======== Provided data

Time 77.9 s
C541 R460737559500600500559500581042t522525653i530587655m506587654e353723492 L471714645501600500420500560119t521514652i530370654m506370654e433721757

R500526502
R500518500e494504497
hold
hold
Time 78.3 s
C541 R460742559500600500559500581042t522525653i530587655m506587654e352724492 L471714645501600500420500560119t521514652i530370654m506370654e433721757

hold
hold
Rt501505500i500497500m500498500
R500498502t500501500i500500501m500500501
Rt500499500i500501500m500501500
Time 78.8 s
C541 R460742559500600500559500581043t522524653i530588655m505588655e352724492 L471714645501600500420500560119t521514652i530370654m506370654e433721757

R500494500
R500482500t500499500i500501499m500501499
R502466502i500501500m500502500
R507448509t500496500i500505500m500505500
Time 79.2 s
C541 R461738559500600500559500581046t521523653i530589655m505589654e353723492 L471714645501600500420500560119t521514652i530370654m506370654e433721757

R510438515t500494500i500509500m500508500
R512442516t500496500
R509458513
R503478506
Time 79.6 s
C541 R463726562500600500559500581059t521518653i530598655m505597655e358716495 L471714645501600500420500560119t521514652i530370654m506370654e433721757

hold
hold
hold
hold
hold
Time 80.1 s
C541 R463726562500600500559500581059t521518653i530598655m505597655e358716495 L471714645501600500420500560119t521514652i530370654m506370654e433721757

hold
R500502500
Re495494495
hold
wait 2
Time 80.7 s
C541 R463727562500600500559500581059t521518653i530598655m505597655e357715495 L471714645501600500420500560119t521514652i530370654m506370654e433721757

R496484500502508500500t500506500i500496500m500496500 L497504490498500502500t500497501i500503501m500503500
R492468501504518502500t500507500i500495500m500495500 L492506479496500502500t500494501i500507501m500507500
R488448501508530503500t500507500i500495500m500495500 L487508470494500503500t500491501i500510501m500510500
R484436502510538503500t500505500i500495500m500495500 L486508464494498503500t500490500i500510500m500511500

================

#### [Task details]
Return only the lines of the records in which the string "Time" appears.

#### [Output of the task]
Time 77.9 s
Time 78.3 s
Time 78.8 s
Time 79.2 s
Time 79.6 s
Time 80.1 s
Time 80.7 s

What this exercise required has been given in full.